Draw arrow on canvas tag

I want to draw an arrow using the canvas tag, javascript. I've made it using the quadratic function, but I'm having problems to calculate the angle of rotation of the arrow...
Anyone have a clue on this?
Thank you
As simple as I can get it. You'll have to prepend context.beginPath() and append context.stroke() yourself:
ctx = document.getElementById("c").getContext("2d");
ctx.beginPath();
canvas_arrow(ctx, 10, 30, 200, 150);
canvas_arrow(ctx, 100, 200, 400, 50);
canvas_arrow(ctx, 200, 30, 10, 150);
canvas_arrow(ctx, 400, 200, 100, 50);
ctx.stroke();
function canvas_arrow(context, fromx, fromy, tox, toy) {
var headlen = 10; // length of head in pixels
var dx = tox - fromx;
var dy = toy - fromy;
var angle = Math.atan2(dy, dx);
context.moveTo(fromx, fromy);
context.lineTo(tox, toy);
context.lineTo(tox - headlen * Math.cos(angle - Math.PI / 6), toy - headlen * Math.sin(angle - Math.PI / 6));
context.moveTo(tox, toy);
context.lineTo(tox - headlen * Math.cos(angle + Math.PI / 6), toy - headlen * Math.sin(angle + Math.PI / 6));
}
<html>
<body>
<canvas id="c" width="500" height="500"></canvas>
</body>
Ok, so the first answer on this page helped me greatly when I was trying to figure this problem out myself, although as someone else already stated, if you have a line width greater than 1px you get funny shapes.

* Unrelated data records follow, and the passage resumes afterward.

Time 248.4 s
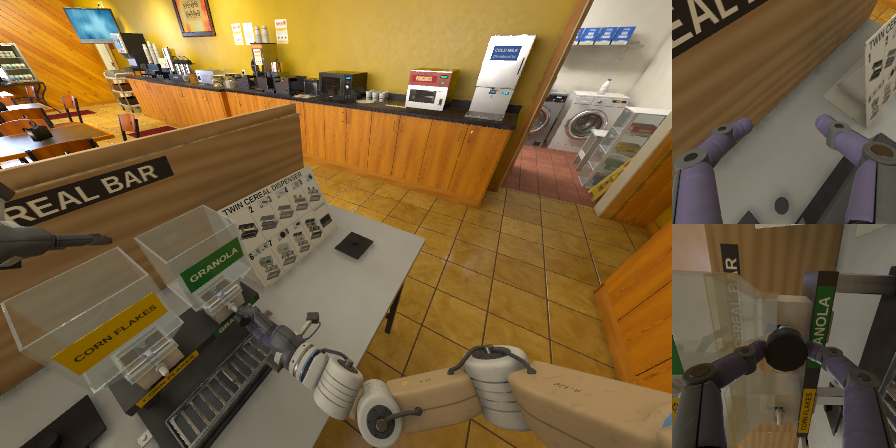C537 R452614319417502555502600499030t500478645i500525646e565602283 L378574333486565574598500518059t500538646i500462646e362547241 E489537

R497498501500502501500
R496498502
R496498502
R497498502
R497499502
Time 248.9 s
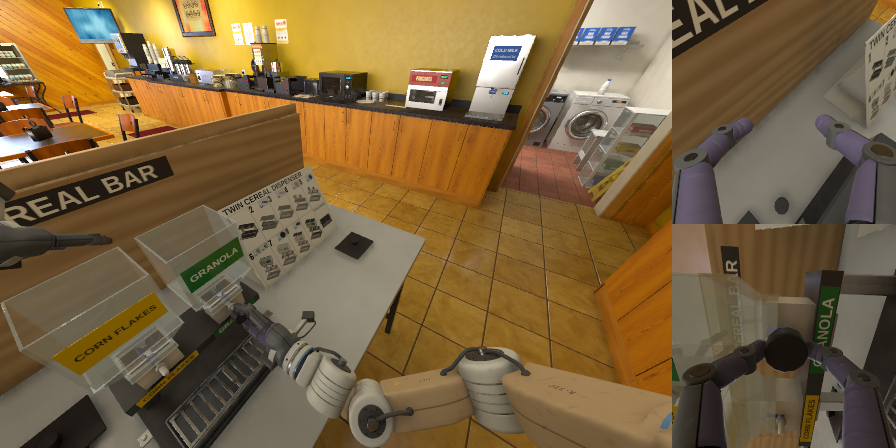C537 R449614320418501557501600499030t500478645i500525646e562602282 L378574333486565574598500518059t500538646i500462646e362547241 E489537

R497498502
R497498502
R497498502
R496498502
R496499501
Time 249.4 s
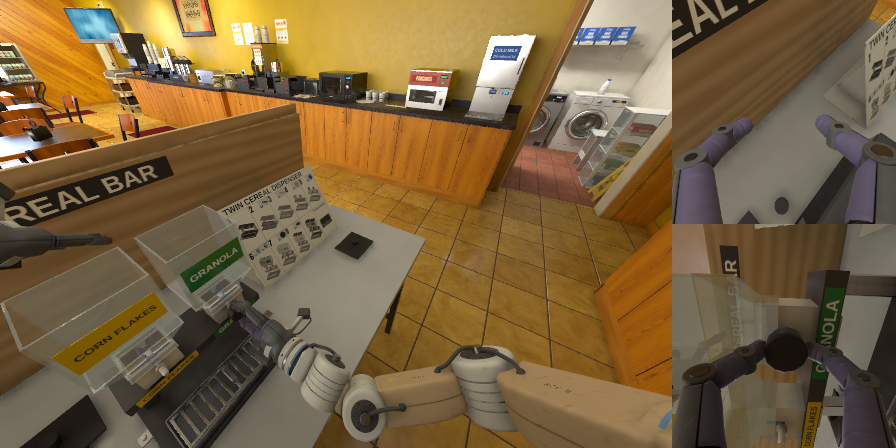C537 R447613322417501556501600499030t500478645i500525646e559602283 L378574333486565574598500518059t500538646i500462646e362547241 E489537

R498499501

The fix that someone else suggested almost worked, but I still had some issues when trying to go for a thicker width arrow. After several hours of playing around with it I was able to combine the above solution with some of my own tinkering to come up with the following code that will draw an arrow at whatever thickness you desire without distorting the arrow shape.

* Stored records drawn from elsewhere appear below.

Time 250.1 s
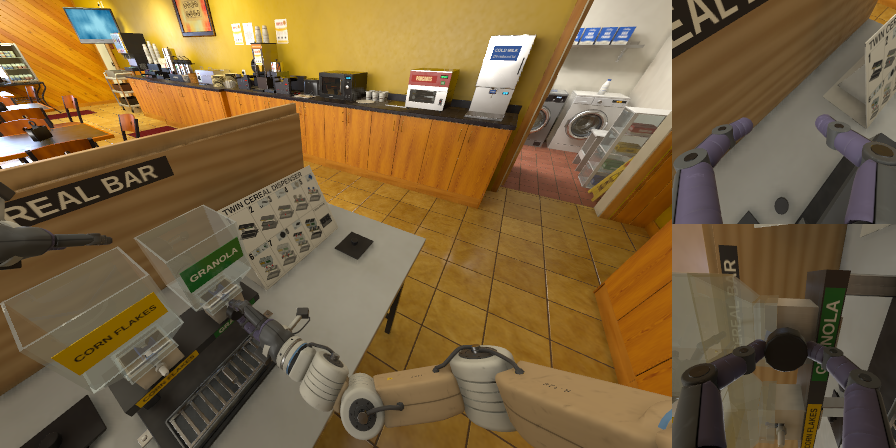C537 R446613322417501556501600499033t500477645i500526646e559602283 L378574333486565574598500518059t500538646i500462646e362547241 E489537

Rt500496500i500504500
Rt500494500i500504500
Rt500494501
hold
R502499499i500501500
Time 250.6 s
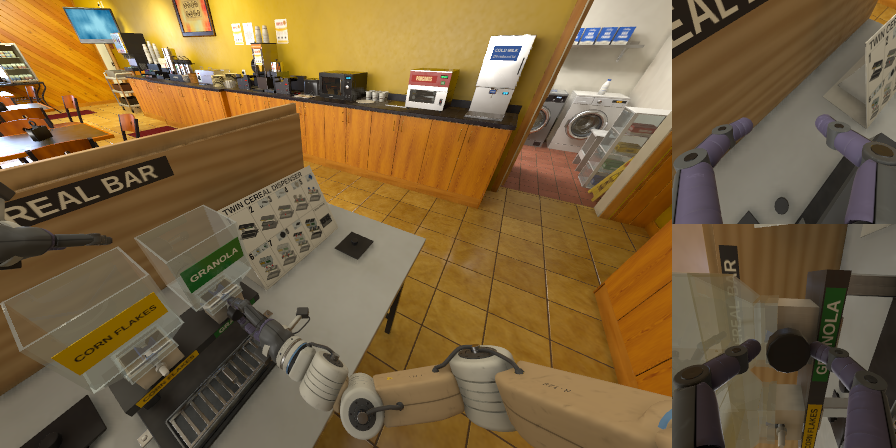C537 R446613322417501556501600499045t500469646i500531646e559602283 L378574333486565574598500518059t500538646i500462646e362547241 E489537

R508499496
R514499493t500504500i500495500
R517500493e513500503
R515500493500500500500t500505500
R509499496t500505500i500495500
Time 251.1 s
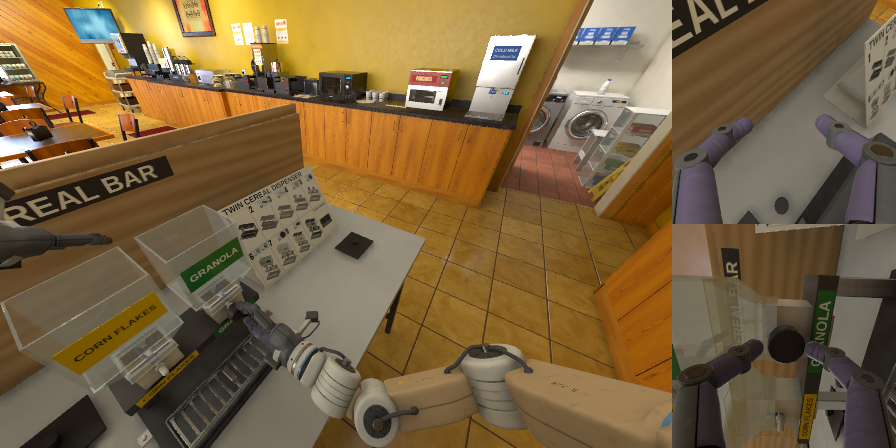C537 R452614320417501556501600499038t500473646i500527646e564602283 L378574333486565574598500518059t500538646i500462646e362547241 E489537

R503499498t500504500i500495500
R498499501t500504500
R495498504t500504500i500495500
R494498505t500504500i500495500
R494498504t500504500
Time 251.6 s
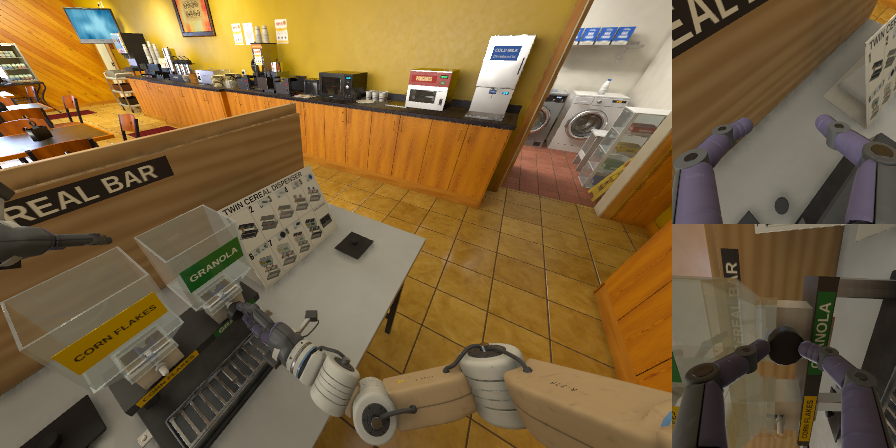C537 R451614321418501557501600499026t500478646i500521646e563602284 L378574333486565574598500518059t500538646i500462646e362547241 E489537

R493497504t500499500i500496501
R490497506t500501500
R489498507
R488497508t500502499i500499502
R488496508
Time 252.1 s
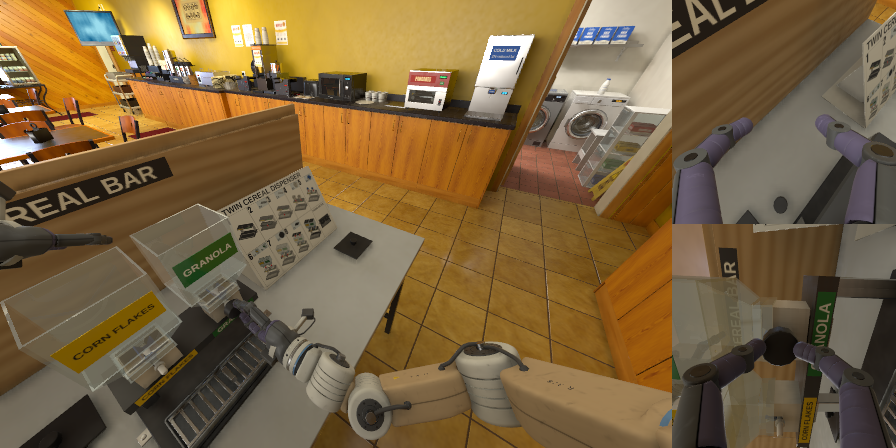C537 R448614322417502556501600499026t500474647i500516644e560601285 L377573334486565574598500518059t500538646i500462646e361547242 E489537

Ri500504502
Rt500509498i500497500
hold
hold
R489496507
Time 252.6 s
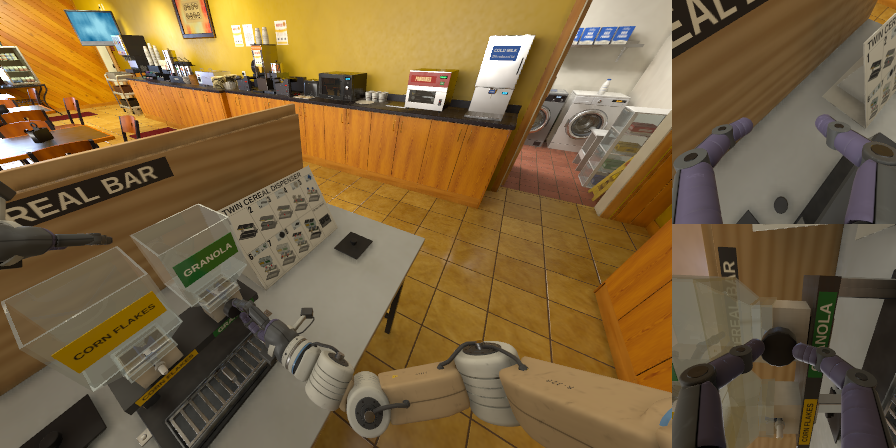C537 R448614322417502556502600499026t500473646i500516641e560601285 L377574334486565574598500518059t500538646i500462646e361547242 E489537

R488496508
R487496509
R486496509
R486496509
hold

function drawArrow(fromx, fromy, tox, toy){
//variables to be used when creating the arrow
var c = document.getElementById("myCanvas");
var ctx = c.getContext("2d");
const width = 22;
var headlen = 10;
// This makes it so the end of the arrow head is located at tox, toy, don't ask where 1.15 comes from
tox -= Math.cos(angle) * ((width*1.15));
toy -= Math.sin(angle) * ((width*1.15));
var angle = Math.atan2(toy-fromy,tox-fromx);
//starting path of the arrow from the start square to the end square and drawing the stroke
ctx.beginPath();
ctx.moveTo(fromx, fromy);
ctx.lineTo(tox, toy);
ctx.strokeStyle = "#cc0000";
ctx.lineWidth = width;
ctx.stroke();
//starting a new path from the head of the arrow to one of the sides of the point
ctx.beginPath();
ctx.moveTo(tox, toy);
ctx.lineTo(tox-headlen*Math.cos(angle-Math.PI/7),toy-headlen*Math.sin(angle-Math.PI/7));
//path from the side point of the arrow, to the other side point
ctx.lineTo(tox-headlen*Math.cos(angle+Math.PI/7),toy-headlen*Math.sin(angle+Math.PI/7));
//path from the side point back to the tip of the arrow, and then again to the opposite side point
ctx.lineTo(tox, toy);
ctx.lineTo(tox-headlen*Math.cos(angle-Math.PI/7),toy-headlen*Math.sin(angle-Math.PI/7));
//draws the paths created above
ctx.strokeStyle = "#cc0000";
ctx.lineWidth = width;
ctx.stroke();
ctx.fillStyle = "#cc0000";
ctx.fill();
}
This is now the code that I am using in my program. What I found to be the key with eliminating the distortion issue was continuing the stroke from the tip of the arrow to one side point, to the other side point, back to the tip, and back over to the first side point, then doing a fill. This corrected the shape of the arrow.
Hope this helps!
Here is another method to draw arrows. It uses the triangle method from here: https://stackoverflow.com/a/8937325/1828637
A little helper function.
function canvas_arrow(context, fromx, fromy, tox, toy, r){
var x_center = tox;
var y_center = toy;
var angle;
var x;
var y;
context.beginPath();
angle = Math.atan2(toy-fromy,tox-fromx)
x = r*Math.cos(angle) + x_center;
y = r*Math.sin(angle) + y_center;
context.moveTo(x, y);
angle += (1/3)*(2*Math.PI)
x = r*Math.cos(angle) + x_center;
y = r*Math.sin(angle) + y_center;
context.lineTo(x, y);
angle += (1/3)*(2*Math.PI)
x = r*Math.cos(angle) + x_center;
y = r*Math.sin(angle) + y_center;
context.lineTo(x, y);
context.closePath();
context.fill();
}
And here is a demonstration of it to draw arrows at the start and at the end of a line.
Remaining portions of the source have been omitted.